Fast ganz dem Osterfeste eigen ist der „Schlag mit der Lebensruthe“, die Weihung von Menschen und Thieren durch Ruthenstreiche. Es findet sich allerdings bereits verstreut am Fastnachtstage und am Palmsonntage, wo sich zum Theil Umzüge damit verknüpfen, und auch das Ascheabkehren am Aschermittwoch ist ein Rest davon. Wie man am Palmsonntag die Felder durch Einstecken von Ruthen weiht, so schützt man Menschen und Hausthiere durch Streiche damit vor Krankheit und Unfall. In Masuren gilt es als eine besondere Aufmerksamkeit, wenn ein junger Mann ein Mädchen am Ostersonntag mit der Gerte streicht. Am Montag darf das schöne Geschlecht dann Vergeltung üben. Im böhmischen Oberlande ziehen ganze Scharen von Knaben am Ostertage bei Pathen, Vettern und etwaigen reichen Leuten umher, treten mit Ruthen bewaffnet vor die Stubenthür und rufen:
„Rothe Eier heraus,
Oder ich peitsche die Madeln aus!“
Erhalten sie dann keine Eier, so führen sie ihre Drohung aus und suchen ihre Opfer in der Küche auf.
Hier treten die Eier uns als ein Lösegeld entgegen, das man zahlt, um nicht geschlagen zu werden. Ursprünglich sind sie der Dank für die Schläge und die damit verbundene Segnung. Dies ist noch deutlich aus der Form ersichtlich, in welcher die Umgegend von Prag diesen Brauch kennt. Hier ziehen am Ostermontage Spielleute auf den Dörfern herum. Ihnen folgen ganze Scharen Burschen, Maien in der Hand, und schlagen sich gegenseitig mit den Worten: „Da hast Du Glück“. Vergißt es einer, so bittet ihn der andere darum, indem er sagt: „Gieb mir Glück“, und jener antwortet dann, ihn nachträglich schlagend: „Da hast Du’s.“ In einem schlesischen Reime findet es sich noch ganz deutlich ausgesprochen, daß das Schlagen die Krankheitsgeister, denen der Volksglaube die Gestalt von Fliegen oder Käfern beimißt, austreiben soll:
„Heut ist Ostern,
Da geht man schmeckostern.
Um den Rücken, um den Rand,
Da kommen die Fliegen rausgerannt,
Wenn sie nicht werden weichen,
Werden wir sie runter streichen.“
Zu Ostern sind Büsche und Wälder meist noch kahl. Aber bald kommen die jungen Triebe hervor, und wenn der erste Mai kommt und mit ihm das Frühlingsfest des Walpurgistages, da hat die Natur bereits begonnen, ihr Sommerkleid anzuziehen, und zum letzten der Frühlingsfesttage, zu Pfingsten, da steht Baum und Strauch im Blätter- und Blüthenschmucke.

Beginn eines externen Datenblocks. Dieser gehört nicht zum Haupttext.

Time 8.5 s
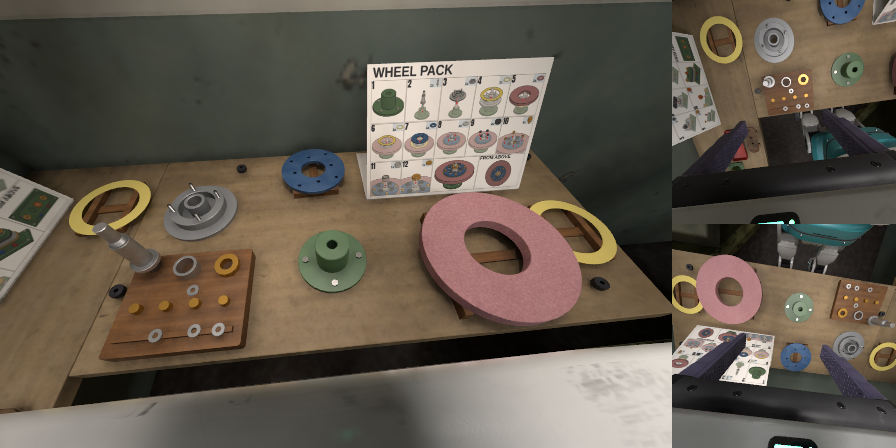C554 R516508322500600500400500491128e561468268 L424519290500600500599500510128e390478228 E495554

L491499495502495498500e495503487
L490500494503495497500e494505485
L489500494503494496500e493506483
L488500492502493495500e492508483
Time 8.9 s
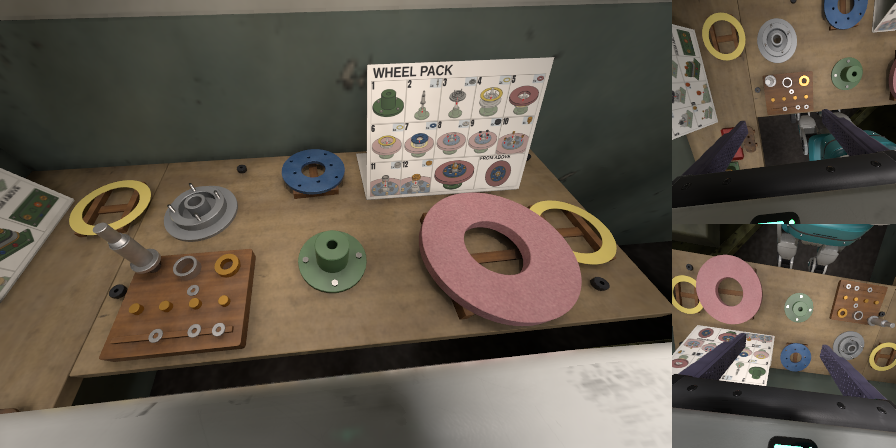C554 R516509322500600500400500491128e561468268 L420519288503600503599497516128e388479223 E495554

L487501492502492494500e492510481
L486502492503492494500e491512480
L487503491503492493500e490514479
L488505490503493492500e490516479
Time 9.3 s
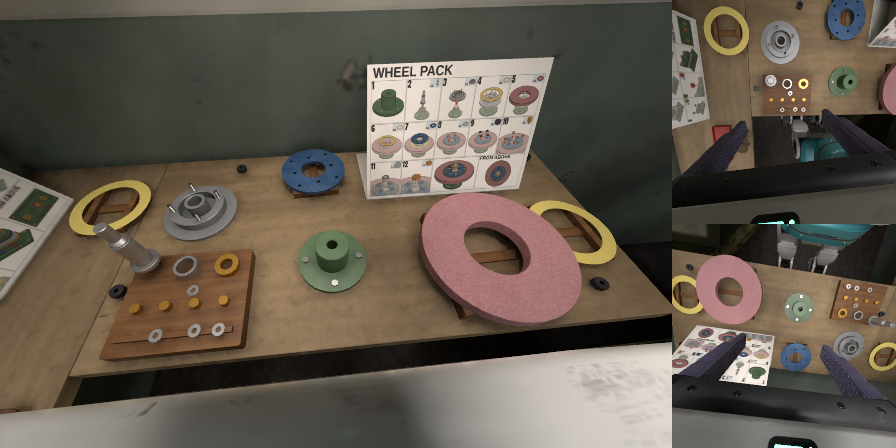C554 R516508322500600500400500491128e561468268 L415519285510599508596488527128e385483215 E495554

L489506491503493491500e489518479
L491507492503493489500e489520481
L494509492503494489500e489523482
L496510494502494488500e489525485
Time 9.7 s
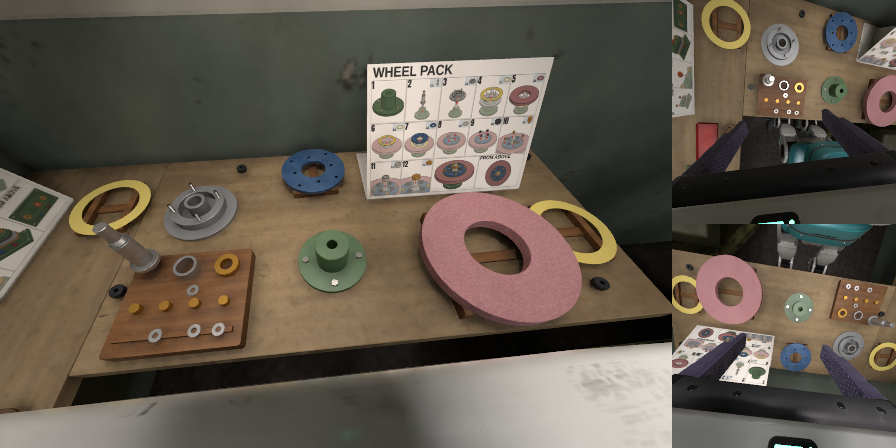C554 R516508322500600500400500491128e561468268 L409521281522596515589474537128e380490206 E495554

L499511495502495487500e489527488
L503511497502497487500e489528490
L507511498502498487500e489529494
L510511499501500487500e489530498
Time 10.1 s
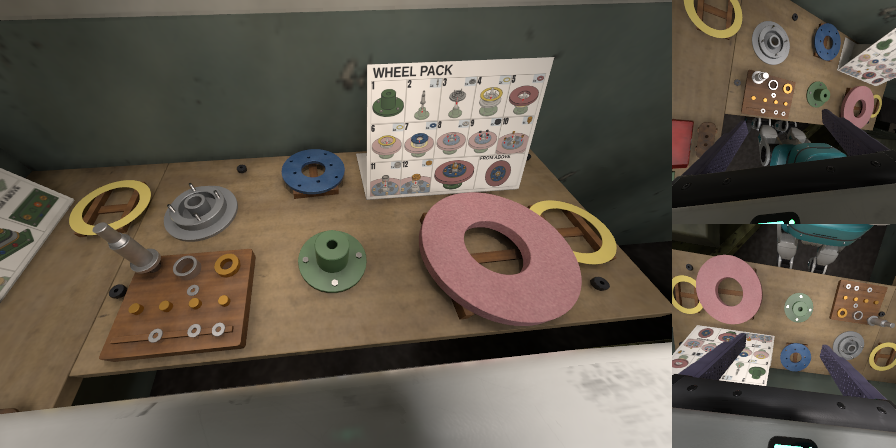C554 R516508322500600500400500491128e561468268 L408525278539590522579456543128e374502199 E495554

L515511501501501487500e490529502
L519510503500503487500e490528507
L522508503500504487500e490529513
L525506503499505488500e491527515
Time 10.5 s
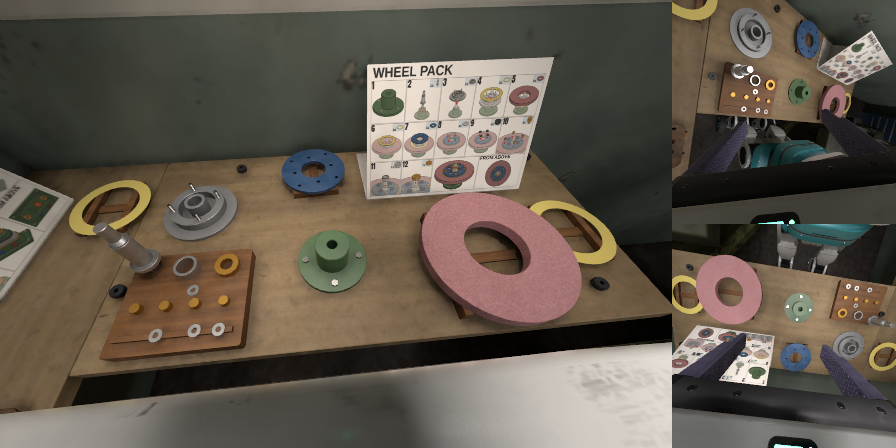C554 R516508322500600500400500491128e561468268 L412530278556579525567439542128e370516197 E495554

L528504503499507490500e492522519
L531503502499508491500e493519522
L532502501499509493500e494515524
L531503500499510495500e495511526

Und den beiden letzten Frühlingsfesten ist es gemeinsam, Häuser, Gärten, Eingänge und selbst ganze Wege mit frischen Maien zu schmücken. Bald finden sie sich mehr vor dem Amtsgebäude des Ortes, bald stellt sie jeder vor der eigenen Heimstatt auf, und bald pflanzen sie vermummte Gestalten bei Nacht und Nebel dem schönsten Mädchen des Dorfes oder der einzelne Bursche zu gleicher Stunde seiner Geliebten vor die Thür. So dienen sie als Zeichen der Verehrung, als Willkomm und als Gruß der Liebe. Anderorts ist es wieder ein Baum, dem sich die Aufmerksamkeit aller zuwendet, die Dorflinde, unter deren breitem Blätterdache Spiel und Tanz stattfindet, die einst geradezu als das Heiligthum des Ortes galt und noch heute häufig am Maitage wie zu Pfingsten mit bunten Bändern und Blumengewinden geschmückt wird. Aber wie die Festbräuche des Maitages und der Pfingstfeier auch wechseln mögen: immer steht in ihrem Mittelpunkte ein Stück alten Baumdienstes der Germanen.